As has often been the case lately, I find myself not knowing what to write. After a few weeks off, today is the first day of the latest session of Nerissa’s writing group. In the chit chat before the group formally started, one of the participants remarked in response to something someone else said,  “What am I -chopped liver? That quip brought back memories of the dish.

For several months, leading up to Passover, my mother would save both the liver and the fat – schmaltz – from every chicken she cooked. She was following her mother’s practices. My grandmother and grandfather owned a delicatessen in Long Beach, Long Island. As I have written elsewhere, my grandmother was an amazing cook, although she cooked Eastern European dishes and did not really cook American things such as a hamburger.
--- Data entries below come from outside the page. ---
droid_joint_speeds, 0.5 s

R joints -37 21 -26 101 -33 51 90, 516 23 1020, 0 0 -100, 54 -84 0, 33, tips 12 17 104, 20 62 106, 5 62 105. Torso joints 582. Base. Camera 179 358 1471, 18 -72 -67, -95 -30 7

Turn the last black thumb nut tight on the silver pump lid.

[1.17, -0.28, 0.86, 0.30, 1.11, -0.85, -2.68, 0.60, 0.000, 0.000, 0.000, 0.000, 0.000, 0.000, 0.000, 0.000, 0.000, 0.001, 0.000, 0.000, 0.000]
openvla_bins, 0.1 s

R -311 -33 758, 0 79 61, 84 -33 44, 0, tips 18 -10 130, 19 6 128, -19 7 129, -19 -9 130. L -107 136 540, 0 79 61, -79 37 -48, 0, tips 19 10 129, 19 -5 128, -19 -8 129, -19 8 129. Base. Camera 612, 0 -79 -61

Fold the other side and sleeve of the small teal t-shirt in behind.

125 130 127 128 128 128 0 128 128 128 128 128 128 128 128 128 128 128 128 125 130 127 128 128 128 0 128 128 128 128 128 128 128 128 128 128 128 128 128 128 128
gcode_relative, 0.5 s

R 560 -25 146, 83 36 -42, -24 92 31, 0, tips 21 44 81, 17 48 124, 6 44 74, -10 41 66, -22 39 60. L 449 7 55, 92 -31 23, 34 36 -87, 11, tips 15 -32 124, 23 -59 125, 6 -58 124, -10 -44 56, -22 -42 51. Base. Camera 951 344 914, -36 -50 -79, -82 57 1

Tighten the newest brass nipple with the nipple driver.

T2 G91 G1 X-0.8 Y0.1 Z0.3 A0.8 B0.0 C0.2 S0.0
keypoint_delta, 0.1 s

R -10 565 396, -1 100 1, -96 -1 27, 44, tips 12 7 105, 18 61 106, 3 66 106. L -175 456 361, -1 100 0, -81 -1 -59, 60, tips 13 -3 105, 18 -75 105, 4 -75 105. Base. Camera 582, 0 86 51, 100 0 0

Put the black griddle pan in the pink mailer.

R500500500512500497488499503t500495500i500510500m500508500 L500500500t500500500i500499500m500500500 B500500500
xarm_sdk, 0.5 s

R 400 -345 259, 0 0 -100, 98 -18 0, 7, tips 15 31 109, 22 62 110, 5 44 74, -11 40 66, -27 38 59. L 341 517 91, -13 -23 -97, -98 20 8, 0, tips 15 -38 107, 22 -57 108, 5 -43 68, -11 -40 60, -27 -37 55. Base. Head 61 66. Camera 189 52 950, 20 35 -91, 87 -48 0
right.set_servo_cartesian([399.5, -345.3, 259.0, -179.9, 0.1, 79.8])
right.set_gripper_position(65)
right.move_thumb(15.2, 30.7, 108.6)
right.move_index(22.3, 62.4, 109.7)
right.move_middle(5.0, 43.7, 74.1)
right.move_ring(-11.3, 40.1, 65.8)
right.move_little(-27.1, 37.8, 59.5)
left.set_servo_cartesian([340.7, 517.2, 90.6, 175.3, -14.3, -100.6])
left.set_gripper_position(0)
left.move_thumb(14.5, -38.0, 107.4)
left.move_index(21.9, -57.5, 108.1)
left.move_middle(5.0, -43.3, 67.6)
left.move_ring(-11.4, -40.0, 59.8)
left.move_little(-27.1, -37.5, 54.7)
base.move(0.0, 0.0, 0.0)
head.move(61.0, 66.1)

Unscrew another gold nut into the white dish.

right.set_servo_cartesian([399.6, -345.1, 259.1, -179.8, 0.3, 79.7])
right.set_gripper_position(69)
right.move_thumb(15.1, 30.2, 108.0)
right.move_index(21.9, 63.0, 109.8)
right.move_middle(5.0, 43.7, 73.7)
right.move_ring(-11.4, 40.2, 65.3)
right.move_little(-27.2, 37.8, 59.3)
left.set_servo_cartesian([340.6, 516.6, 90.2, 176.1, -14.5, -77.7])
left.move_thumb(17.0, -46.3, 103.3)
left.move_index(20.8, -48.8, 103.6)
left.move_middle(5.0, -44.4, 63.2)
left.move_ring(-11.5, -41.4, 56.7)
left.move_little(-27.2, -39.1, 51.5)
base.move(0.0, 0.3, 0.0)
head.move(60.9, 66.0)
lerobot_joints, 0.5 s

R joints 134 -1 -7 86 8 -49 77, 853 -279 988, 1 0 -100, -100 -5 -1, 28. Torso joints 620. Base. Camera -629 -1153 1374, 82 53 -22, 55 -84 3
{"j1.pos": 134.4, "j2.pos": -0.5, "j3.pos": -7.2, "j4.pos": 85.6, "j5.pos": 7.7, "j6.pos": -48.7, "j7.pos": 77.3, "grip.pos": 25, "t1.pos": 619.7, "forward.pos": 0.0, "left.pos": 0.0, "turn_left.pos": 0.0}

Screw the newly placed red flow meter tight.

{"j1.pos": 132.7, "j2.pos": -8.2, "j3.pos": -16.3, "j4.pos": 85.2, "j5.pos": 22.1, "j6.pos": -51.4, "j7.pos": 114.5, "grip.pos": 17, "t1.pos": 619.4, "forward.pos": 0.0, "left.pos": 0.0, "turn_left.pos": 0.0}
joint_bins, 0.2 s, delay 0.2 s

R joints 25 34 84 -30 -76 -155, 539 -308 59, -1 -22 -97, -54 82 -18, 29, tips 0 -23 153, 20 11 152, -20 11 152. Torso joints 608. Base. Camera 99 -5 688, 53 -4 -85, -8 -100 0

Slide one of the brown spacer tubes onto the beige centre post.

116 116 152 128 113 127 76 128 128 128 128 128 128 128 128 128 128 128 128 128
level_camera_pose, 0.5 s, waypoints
Once my mother had enough livers and fat, my father took over. He would render the fat; the pieces left over were gribenes. Gribenes, similar to pork cracklings, are one of the best foods in the world. I would love to have some right now.

Using the rendered schmaltz, my father would chop and mix the liver with the fat and some onions. Delicious. Memories of food are all mixed up with memories of the people who made the dishes. Eating gribenes and chopped liver would feed my palate but also my soul. Remembering my father, with his sly humor, cooking with me, a sometimes-sullen teenager is both sad and comforting.

I have my grandmother’s apron from the store. That is what we called Al’s Delicatessen. Whenever I put that on, the memories flood back. Her kind, generous face. Her care for everyone in the family. My mother’s grief when her mother died.

Richard is right; to say “what am I – chopped liver?” when chopped liver carries such precious cargo must be a compliment.